The cusp of the whelk,
the broken cupboard of the clam,
the opened, blue mussels,
moon snails, pale pink and barnacle scarred—
and nothing at all whole or shut, but tattered, split,
dropped by the gulls onto the gray rocks and all the moisture gone.
It's like a schoolhouse
of little words,
thousands of words.
First you figure out what each one means by itself,
the jingle, the periwinkle, the scallop
full of moonlight.

Then you begin, slowly, to read the whole story.

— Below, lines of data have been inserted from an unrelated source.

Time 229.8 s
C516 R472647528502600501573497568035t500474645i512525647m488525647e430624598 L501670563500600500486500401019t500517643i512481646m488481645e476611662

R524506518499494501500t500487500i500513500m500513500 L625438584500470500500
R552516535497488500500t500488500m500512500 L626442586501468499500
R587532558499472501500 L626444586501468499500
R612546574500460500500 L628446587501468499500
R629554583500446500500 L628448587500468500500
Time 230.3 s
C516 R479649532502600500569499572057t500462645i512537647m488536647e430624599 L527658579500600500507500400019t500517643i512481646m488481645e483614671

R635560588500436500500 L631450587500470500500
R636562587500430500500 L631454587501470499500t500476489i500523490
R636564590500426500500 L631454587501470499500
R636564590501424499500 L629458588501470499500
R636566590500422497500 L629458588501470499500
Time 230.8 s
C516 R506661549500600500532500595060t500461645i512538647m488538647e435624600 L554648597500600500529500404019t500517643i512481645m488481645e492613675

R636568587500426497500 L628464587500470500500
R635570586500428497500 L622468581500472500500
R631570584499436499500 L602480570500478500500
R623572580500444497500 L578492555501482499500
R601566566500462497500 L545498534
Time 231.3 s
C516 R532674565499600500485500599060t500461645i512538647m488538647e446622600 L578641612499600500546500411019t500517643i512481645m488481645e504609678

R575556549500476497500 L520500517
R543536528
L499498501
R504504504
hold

*whelk: a common sea snail

Comment: Mary Oliver is a really extraordinary nature poet. She's not as flowery as lthe transcendentalists, but of course, she is influenced by them. She's not quite as dark (at least the little I've read of her) as Elizabeth Bishop, but nature holds the answers for her. She's a supreme observer like William Carlos Williams. When she writes, it's as if all the mysteries of life are in that "scallop full of moonlight". I wonder if I could ever look at nature in that way. I think about nature a lot because of K. He thinks about it all the time and stops to looks at the birds and insects and asks me questions about things I take for granted like eggs and nests. I wonder if I'll ever look at nature again like a child or Oliver does. What can I learn from observing the scene just outside my window?

Sunday, April 18, 2010

Today

by Billy Collins

If ever there were a spring day so perfect,
so uplifted by a warm intermittent breeze

that it made you want to throw
open all the windows in the house

and unlatch the door to the canary's cage,
indeed, rip the little door from its jamb,

a day when the cool brick paths
and the garden bursting with peonies

seemed so etched in sunlight
that you felt like taking

a hammer to the glass paperweight
on the living room end table,

releasing the inhabitants
from their snow-covered cottage

so they could walk out,
holding hands and squinting

into this larger dome of blue and white,
well, today is just that kind of day.


Comment: Happy birthday to my dear friend, Eugenia. I have no idea what the weather is going to be like in San Francisco tomorrow but I hope it is like the spring day Collins has described. Or at least I hope your mood is like that spring day. I am ultra-bummed because in finding and reading this poem I realized that Billy Collins had given a reading in Dallas. In fact, at a venue not three minutes from my front door and I completely forgot. FORGOT, folks. That is the state of my brain. Oh, well. I'm always slightly disappointed at readings. They're very rarely what you think.

Wishing you sunshine, warm breezes and gardens bursting with peonies!